Github user dorx commented on a diff in the pull request:

    https://github.com/apache/spark/pull/1367#discussion_r14846509
  
    --- Diff: 
mllib/src/main/scala/org/apache/spark/mllib/stat/correlation/Correlation.scala 
---
    @@ -0,0 +1,121 @@
    +/*
    + * Licensed to the Apache Software Foundation (ASF) under one or more
    + * contributor license agreements.  See the NOTICE file distributed with
    + * this work for additional information regarding copyright ownership.
    + * The ASF licenses this file to You under the Apache License, Version 2.0
    + * (the "License"); you may not use this file except in compliance with
    + * the License.  You may obtain a copy of the License at
    + *
    + *    http://www.apache.org/licenses/LICENSE-2.0
    + *
    + * Unless required by applicable law or agreed to in writing, software
    + * distributed under the License is distributed on an "AS IS" BASIS,
    + * WITHOUT WARRANTIES OR CONDITIONS OF ANY KIND, either express or implied.
    + * See the License for the specific language governing permissions and
    + * limitations under the License.
    + */
    +
    +package org.apache.spark.mllib.stat.correlation
    +
    +import org.apache.spark.mllib.linalg.{DenseVector, Matrix, Vector}
    +import org.apache.spark.rdd.RDD
    +
    +/**
    + * New correlation algorithms should implement this trait
    + */
    +trait Correlation {
    +
    +  /**
    +   * Compute correlation for two datasets.
    +   */
    +  def computeCorrelation(x: RDD[Double], y: RDD[Double]): Double
    +
    +  /**
    +   * Compute the correlation matrix S, for the input matrix, where S(i, j) 
is the correlation
    +   * between column i and j.
    +   */
    +  def computeCorrelationMatrix(X: RDD[Vector]): Matrix
    +
    +  /**
    +   * Combine the two input RDD[Double]s into an RDD[Vector] and compute 
the correlation using the
    +   * correlation implementation for RDD[Vector]
    +   */
    +  def computeCorrelationWithMatrixImpl(x: RDD[Double], y: RDD[Double]): 
Double = {
    +    val mat: RDD[Vector] = x.zip(y).mapPartitions({ iter =>
    +      iter.map {case(xi, yi) => new DenseVector(Array(xi, yi))}
    +    }, preservesPartitioning = true)

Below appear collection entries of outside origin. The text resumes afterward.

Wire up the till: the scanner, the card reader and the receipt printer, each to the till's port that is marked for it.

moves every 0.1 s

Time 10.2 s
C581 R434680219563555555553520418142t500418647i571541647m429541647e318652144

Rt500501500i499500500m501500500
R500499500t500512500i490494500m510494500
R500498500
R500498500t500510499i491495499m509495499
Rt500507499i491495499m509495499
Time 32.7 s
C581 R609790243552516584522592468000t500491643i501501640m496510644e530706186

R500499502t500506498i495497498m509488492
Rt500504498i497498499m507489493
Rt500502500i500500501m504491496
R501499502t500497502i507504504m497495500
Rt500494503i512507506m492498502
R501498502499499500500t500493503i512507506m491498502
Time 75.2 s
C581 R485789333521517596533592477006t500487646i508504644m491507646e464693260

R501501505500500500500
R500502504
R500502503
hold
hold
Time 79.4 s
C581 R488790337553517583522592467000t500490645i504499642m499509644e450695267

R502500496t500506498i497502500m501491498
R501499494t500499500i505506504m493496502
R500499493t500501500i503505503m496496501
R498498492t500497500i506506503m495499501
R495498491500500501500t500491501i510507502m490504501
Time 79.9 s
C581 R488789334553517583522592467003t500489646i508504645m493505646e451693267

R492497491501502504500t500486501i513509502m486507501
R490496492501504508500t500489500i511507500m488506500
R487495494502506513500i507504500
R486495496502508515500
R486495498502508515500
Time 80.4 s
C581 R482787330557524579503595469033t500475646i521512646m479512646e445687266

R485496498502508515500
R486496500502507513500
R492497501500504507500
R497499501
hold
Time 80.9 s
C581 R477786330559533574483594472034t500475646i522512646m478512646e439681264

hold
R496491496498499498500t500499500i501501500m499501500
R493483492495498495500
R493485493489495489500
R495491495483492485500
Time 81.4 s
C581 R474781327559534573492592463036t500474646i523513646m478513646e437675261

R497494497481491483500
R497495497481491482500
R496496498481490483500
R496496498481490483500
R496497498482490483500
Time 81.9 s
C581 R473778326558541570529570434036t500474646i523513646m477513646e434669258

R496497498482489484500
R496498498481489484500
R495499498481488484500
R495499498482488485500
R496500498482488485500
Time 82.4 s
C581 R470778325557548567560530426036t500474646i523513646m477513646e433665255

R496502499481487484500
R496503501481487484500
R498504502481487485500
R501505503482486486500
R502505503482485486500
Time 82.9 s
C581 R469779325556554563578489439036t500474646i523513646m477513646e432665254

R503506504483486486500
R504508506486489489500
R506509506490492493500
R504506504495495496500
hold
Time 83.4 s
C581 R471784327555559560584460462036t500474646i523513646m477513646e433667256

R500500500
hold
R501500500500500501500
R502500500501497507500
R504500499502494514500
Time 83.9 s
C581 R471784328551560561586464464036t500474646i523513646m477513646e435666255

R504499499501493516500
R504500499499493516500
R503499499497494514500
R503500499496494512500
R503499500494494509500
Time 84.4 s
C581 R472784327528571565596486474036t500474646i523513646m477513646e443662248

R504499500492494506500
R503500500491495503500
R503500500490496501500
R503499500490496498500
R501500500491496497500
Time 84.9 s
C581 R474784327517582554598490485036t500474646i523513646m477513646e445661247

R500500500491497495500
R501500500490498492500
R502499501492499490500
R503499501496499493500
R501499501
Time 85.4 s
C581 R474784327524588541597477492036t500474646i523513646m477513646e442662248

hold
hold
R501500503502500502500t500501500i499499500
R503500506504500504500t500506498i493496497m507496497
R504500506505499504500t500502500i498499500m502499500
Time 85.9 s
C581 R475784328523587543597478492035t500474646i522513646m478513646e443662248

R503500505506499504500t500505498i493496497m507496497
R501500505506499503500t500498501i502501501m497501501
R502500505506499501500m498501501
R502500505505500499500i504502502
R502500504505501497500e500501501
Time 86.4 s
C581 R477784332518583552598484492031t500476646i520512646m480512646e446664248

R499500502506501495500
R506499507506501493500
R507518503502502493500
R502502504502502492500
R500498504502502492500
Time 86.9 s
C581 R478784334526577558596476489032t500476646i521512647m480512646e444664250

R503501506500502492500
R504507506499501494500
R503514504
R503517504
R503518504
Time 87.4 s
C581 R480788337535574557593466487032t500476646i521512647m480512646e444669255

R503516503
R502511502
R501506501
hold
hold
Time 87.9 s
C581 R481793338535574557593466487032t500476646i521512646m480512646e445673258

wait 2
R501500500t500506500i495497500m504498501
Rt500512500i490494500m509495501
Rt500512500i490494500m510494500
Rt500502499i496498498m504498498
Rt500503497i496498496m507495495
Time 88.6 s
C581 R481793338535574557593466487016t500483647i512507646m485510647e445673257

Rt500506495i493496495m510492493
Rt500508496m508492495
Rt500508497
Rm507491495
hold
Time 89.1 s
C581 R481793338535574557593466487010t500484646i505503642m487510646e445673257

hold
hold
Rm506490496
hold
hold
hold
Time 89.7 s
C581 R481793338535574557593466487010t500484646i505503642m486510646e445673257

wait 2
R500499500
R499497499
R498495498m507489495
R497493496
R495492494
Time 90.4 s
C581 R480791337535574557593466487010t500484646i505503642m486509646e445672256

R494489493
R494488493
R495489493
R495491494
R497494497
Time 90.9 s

    +    computeCorrelationMatrix(mat)(0, 1)
    +  }
    +
    +}
    +
    +/**
    + * Delegates computation to the specific correlation object based on the 
input method name
    + *
    + * Currently supported correlations: pearson, spearman.
    + * After new correlation algorithms are added, please update the 
documentation here and in
    + * Statistics.scala for the correlation APIs.
    + *
    + * Cases are ignored when doing method matching. We also allow initials, 
e.g. "P" for "pearson", as
    + * long as initials are unique in the supported set of correlation 
algorithms. In addition, a
    --- End diff --
    
    While I agree we definitely should anticipate cases for generalization, I 
feel ambivalent about generalizing based on fairly hypothetical use cases 
(especially since there hasn't been issues of name collision in well known 
correlation algorithms for many years in almost all major stats packages).
    In any case, maybe fuzzy string matching isn't the optimal solution here, 
but the consideration was around user friendliness and the fact that the method 
name isn't something that gets checked at compile time (unless we find a 
mechanism to do so). Since Spark attracts users with its fault tolerance and 
user friendliness, it seems silly to me to have something fail at runtime 
(potentially after a lot of other data processing computation) because of an 
extra "s" in  "spearmans"(and both "spearman" and "spearmans" seem popular 
options). The Correlation interface idea sounds interesting, and I can see 
people who need things to be fault tolerant going the extra mile of 
implementing it (but of course by default we don't require it and use exact 
string matching instead). 
    On the other hand, I understand that developers can only do so much to 
tolerate fault in user behaviors, and maintainability seems much more important 
in comparison. 
    At any rate, if it comes down to exact string matching or no deal, I'll 
gladly go with exact string matching only.